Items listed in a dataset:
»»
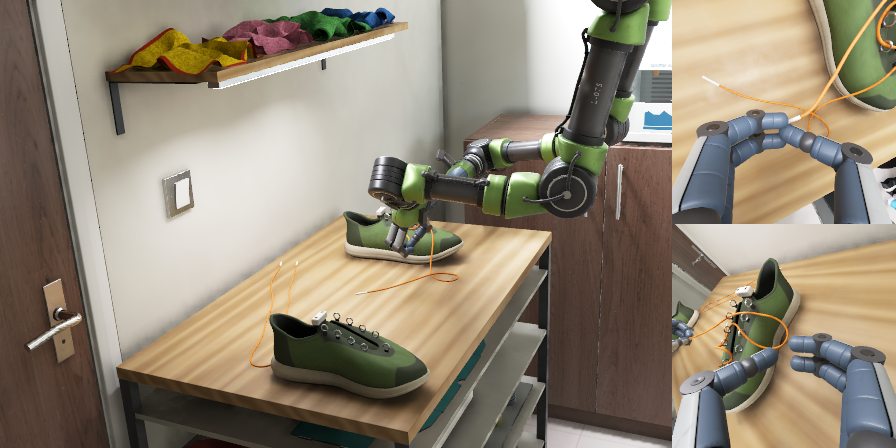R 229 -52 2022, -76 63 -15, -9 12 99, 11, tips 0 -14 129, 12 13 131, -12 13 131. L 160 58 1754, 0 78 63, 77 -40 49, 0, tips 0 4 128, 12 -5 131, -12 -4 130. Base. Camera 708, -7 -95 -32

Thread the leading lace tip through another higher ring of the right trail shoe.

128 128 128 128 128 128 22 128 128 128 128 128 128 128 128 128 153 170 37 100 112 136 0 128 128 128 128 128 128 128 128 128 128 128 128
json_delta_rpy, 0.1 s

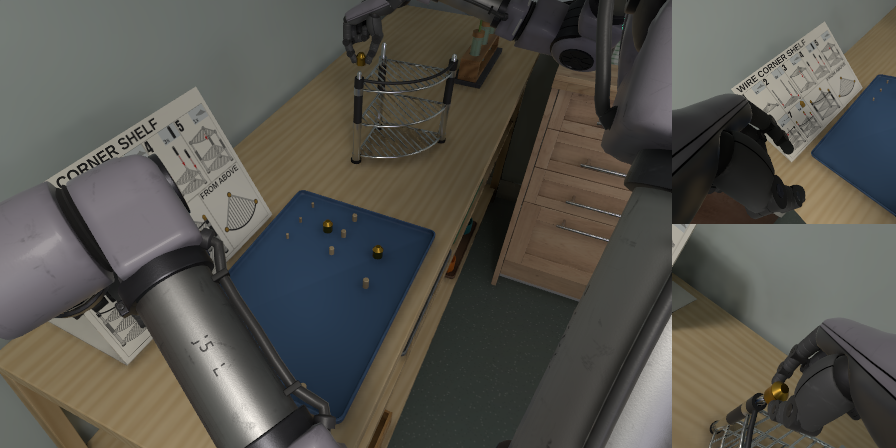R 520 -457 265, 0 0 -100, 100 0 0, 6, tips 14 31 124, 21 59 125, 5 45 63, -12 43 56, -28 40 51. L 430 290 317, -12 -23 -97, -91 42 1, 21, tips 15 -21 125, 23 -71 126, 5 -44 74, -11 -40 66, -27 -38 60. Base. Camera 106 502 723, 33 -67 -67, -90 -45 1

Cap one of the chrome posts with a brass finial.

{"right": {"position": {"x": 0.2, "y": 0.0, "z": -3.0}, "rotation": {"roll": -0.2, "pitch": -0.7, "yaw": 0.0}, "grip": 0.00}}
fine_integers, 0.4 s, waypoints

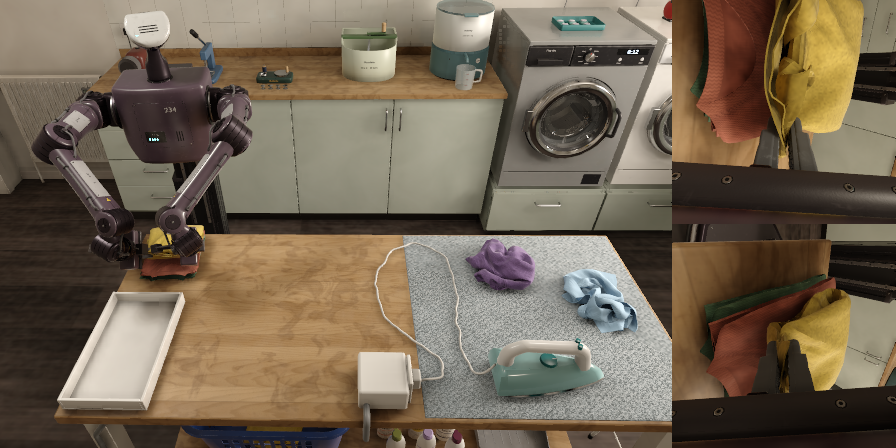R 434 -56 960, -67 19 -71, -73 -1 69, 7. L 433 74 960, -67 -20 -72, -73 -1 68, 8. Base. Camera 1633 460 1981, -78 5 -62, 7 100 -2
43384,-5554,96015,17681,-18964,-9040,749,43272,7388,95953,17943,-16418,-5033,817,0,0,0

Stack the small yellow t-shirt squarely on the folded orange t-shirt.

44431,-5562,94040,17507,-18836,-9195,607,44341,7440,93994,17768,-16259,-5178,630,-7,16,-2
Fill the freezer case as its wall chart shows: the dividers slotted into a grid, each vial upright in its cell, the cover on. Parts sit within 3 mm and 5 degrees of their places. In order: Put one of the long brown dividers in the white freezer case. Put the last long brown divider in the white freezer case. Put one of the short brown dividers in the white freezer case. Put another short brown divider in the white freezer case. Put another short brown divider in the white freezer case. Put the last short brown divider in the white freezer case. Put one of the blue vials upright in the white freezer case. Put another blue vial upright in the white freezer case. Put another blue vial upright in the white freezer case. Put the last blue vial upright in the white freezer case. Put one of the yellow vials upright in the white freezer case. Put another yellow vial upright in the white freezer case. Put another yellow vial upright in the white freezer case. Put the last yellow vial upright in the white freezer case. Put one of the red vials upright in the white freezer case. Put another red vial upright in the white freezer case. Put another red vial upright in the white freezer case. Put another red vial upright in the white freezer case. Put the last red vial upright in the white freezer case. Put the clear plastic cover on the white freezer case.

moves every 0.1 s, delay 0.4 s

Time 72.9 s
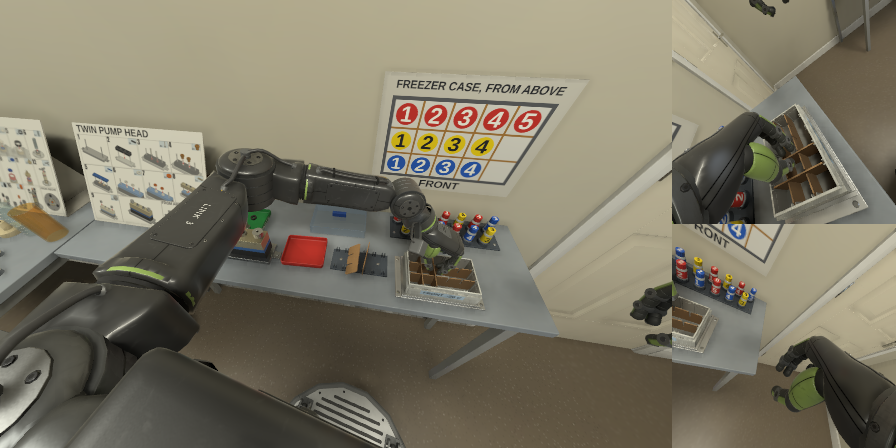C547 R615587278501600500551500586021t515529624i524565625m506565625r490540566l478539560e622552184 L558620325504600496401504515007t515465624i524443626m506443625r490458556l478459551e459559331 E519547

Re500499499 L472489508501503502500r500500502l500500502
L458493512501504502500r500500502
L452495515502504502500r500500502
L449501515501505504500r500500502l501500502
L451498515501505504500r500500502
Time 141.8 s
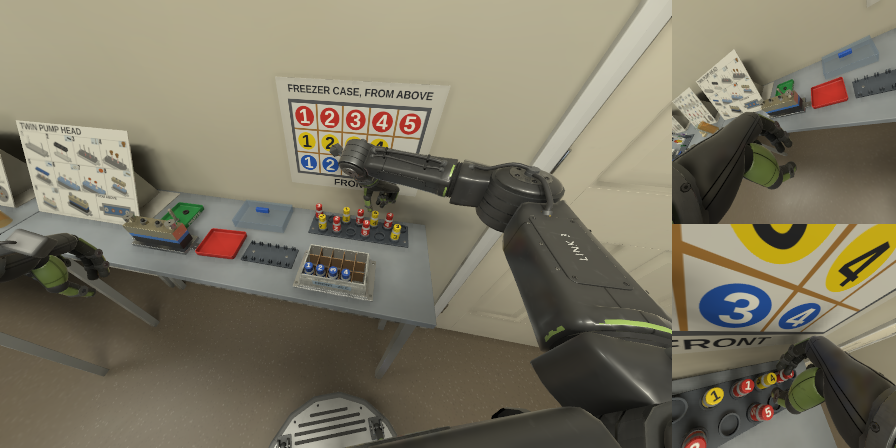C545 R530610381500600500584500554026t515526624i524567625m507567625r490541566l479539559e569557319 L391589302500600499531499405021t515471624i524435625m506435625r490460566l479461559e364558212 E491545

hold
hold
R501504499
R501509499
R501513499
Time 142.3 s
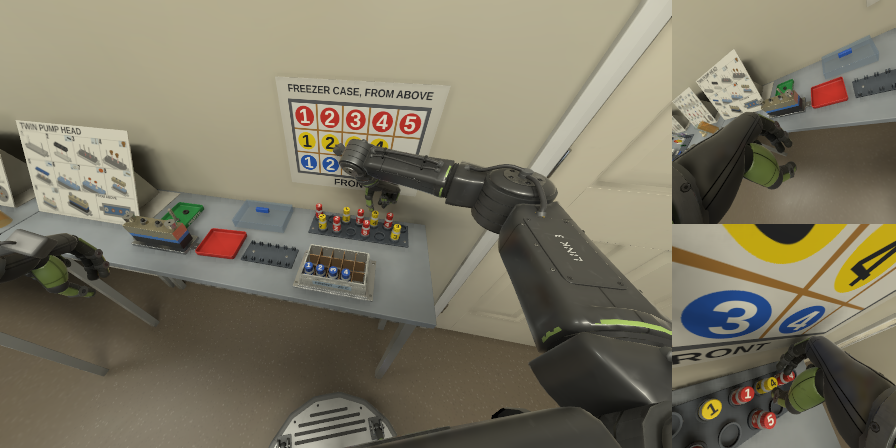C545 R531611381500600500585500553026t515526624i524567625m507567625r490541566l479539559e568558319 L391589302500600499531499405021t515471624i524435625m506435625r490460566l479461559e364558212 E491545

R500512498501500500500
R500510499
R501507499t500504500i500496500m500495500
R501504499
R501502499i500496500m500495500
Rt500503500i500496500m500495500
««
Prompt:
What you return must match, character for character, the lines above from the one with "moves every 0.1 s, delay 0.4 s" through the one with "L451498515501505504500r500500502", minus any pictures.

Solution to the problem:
moves every 0.1 s, delay 0.4 s

Time 72.9 s
C547 R615587278501600500551500586021t515529624i524565625m506565625r490540566l478539560e622552184 L558620325504600496401504515007t515465624i524443626m506443625r490458556l478459551e459559331 E519547

Re500499499 L472489508501503502500r500500502l500500502
L458493512501504502500r500500502
L452495515502504502500r500500502
L449501515501505504500r500500502l501500502
L451498515501505504500r500500502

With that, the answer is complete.